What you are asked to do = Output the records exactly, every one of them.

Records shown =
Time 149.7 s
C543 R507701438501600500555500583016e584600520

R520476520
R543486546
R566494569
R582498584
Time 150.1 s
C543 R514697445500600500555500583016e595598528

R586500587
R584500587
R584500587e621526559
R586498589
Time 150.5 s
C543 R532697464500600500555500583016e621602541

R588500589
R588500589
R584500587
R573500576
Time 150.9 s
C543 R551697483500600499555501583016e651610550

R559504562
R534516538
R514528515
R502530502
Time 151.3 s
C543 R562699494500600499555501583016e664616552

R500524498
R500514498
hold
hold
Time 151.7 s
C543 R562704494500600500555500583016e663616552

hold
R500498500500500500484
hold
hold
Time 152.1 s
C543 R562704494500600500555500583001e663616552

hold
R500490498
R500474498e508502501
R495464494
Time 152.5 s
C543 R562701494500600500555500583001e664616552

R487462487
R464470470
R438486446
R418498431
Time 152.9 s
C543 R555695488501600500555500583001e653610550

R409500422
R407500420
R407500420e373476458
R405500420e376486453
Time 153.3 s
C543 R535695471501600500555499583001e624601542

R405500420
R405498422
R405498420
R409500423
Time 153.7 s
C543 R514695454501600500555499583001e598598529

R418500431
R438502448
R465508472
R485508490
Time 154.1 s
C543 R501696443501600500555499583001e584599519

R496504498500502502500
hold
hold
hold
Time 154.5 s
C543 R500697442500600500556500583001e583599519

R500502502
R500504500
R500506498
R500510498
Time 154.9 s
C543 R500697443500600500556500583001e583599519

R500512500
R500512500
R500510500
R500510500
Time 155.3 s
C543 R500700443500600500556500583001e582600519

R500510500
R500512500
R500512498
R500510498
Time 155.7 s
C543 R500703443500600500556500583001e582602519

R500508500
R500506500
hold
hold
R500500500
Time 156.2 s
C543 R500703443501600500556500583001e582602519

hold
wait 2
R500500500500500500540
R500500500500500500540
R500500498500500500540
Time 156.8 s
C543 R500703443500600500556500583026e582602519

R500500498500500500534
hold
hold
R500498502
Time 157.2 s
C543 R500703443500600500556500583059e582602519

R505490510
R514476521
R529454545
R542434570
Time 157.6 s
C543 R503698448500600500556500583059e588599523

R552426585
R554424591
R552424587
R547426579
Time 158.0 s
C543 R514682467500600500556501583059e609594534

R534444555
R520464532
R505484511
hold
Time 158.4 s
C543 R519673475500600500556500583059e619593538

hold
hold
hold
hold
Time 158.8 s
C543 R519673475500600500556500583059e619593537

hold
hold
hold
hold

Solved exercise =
Time 149.7 s
C543 R507701438501600500555500583016e584600520

R520476520
R543486546
R566494569
R582498584
Time 150.1 s
C543 R514697445500600500555500583016e595598528

R586500587
R584500587
R584500587e621526559
R586498589
Time 150.5 s
C543 R532697464500600500555500583016e621602541

R588500589
R588500589
R584500587
R573500576
Time 150.9 s
C543 R551697483500600499555501583016e651610550

R559504562
R534516538
R514528515
R502530502
Time 151.3 s
C543 R562699494500600499555501583016e664616552

R500524498
R500514498
hold
hold
Time 151.7 s
C543 R562704494500600500555500583016e663616552

hold
R500498500500500500484
hold
hold
Time 152.1 s
C543 R562704494500600500555500583001e663616552

hold
R500490498
R500474498e508502501
R495464494
Time 152.5 s
C543 R562701494500600500555500583001e664616552

R487462487
R464470470
R438486446
R418498431
Time 152.9 s
C543 R555695488501600500555500583001e653610550

R409500422
R407500420
R407500420e373476458
R405500420e376486453
Time 153.3 s
C543 R535695471501600500555499583001e624601542

R405500420
R405498422
R405498420
R409500423
Time 153.7 s
C543 R514695454501600500555499583001e598598529

R418500431
R438502448
R465508472
R485508490
Time 154.1 s
C543 R501696443501600500555499583001e584599519

R496504498500502502500
hold
hold
hold
Time 154.5 s
C543 R500697442500600500556500583001e583599519

R500502502
R500504500
R500506498
R500510498
Time 154.9 s
C543 R500697443500600500556500583001e583599519

R500512500
R500512500
R500510500
R500510500
Time 155.3 s
C543 R500700443500600500556500583001e582600519

R500510500
R500512500
R500512498
R500510498
Time 155.7 s
C543 R500703443500600500556500583001e582602519

R500508500
R500506500
hold
hold
R500500500
Time 156.2 s
C543 R500703443501600500556500583001e582602519

hold
wait 2
R500500500500500500540
R500500500500500500540
R500500498500500500540
Time 156.8 s
C543 R500703443500600500556500583026e582602519

R500500498500500500534
hold
hold
R500498502
Time 157.2 s
C543 R500703443500600500556500583059e582602519

R505490510
R514476521
R529454545
R542434570
Time 157.6 s
C543 R503698448500600500556500583059e588599523

R552426585
R554424591
R552424587
R547426579
Time 158.0 s
C543 R514682467500600500556501583059e609594534

R534444555
R520464532
R505484511
hold
Time 158.4 s
C543 R519673475500600500556500583059e619593538

hold
hold
hold
hold
Time 158.8 s
C543 R519673475500600500556500583059e619593537

hold
hold
hold
hold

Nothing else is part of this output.